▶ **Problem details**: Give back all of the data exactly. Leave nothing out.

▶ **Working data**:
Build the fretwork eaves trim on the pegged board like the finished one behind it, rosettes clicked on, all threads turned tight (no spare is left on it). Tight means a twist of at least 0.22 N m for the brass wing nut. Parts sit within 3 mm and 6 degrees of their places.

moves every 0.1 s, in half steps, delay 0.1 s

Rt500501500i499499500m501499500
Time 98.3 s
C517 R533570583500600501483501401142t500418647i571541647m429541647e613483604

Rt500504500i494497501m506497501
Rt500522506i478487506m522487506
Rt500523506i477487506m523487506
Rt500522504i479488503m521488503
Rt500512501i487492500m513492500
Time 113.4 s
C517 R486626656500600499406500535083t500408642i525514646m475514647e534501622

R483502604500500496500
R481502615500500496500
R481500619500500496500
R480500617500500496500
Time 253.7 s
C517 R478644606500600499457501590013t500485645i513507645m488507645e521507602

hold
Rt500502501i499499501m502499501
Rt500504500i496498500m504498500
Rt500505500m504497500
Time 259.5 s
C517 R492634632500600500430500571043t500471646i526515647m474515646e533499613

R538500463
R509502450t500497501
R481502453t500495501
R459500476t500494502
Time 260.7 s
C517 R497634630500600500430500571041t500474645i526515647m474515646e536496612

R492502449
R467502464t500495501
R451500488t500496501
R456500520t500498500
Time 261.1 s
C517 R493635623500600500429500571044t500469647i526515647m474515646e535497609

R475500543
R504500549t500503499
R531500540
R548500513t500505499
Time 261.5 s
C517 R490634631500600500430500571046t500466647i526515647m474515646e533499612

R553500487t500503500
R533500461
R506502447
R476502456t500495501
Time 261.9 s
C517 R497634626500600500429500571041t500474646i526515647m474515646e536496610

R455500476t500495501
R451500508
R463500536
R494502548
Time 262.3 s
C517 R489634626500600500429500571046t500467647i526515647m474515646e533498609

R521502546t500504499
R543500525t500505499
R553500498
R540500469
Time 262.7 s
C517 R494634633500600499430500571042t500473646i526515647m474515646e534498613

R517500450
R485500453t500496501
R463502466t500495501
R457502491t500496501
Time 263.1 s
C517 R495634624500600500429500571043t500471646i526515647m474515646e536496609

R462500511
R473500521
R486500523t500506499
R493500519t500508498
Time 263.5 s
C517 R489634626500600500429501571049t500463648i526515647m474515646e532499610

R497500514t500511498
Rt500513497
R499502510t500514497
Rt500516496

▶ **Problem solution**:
Build the fretwork eaves trim on the pegged board like the finished one behind it, rosettes clicked on, all threads turned tight (no spare is left on it). Tight means a twist of at least 0.22 N m for the brass wing nut. Parts sit within 3 mm and 6 degrees of their places.

moves every 0.1 s, in half steps, delay 0.1 s

Rt500501500i499499500m501499500
Time 98.3 s
C517 R533570583500600501483501401142t500418647i571541647m429541647e613483604

Rt500504500i494497501m506497501
Rt500522506i478487506m522487506
Rt500523506i477487506m523487506
Rt500522504i479488503m521488503
Rt500512501i487492500m513492500
Time 113.4 s
C517 R486626656500600499406500535083t500408642i525514646m475514647e534501622

R483502604500500496500
R481502615500500496500
R481500619500500496500
R480500617500500496500
Time 253.7 s
C517 R478644606500600499457501590013t500485645i513507645m488507645e521507602

hold
Rt500502501i499499501m502499501
Rt500504500i496498500m504498500
Rt500505500m504497500
Time 259.5 s
C517 R492634632500600500430500571043t500471646i526515647m474515646e533499613

R538500463
R509502450t500497501
R481502453t500495501
R459500476t500494502
Time 260.7 s
C517 R497634630500600500430500571041t500474645i526515647m474515646e536496612

R492502449
R467502464t500495501
R451500488t500496501
R456500520t500498500
Time 261.1 s
C517 R493635623500600500429500571044t500469647i526515647m474515646e535497609

R475500543
R504500549t500503499
R531500540
R548500513t500505499
Time 261.5 s
C517 R490634631500600500430500571046t500466647i526515647m474515646e533499612

R553500487t500503500
R533500461
R506502447
R476502456t500495501
Time 261.9 s
C517 R497634626500600500429500571041t500474646i526515647m474515646e536496610

R455500476t500495501
R451500508
R463500536
R494502548
Time 262.3 s
C517 R489634626500600500429500571046t500467647i526515647m474515646e533498609

R521502546t500504499
R543500525t500505499
R553500498
R540500469
Time 262.7 s
C517 R494634633500600499430500571042t500473646i526515647m474515646e534498613

R517500450
R485500453t500496501
R463502466t500495501
R457502491t500496501
Time 263.1 s
C517 R495634624500600500429500571043t500471646i526515647m474515646e536496609

R462500511
R473500521
R486500523t500506499
R493500519t500508498
Time 263.5 s
C517 R489634626500600500429501571049t500463648i526515647m474515646e532499610

R497500514t500511498
Rt500513497
R499502510t500514497
Rt500516496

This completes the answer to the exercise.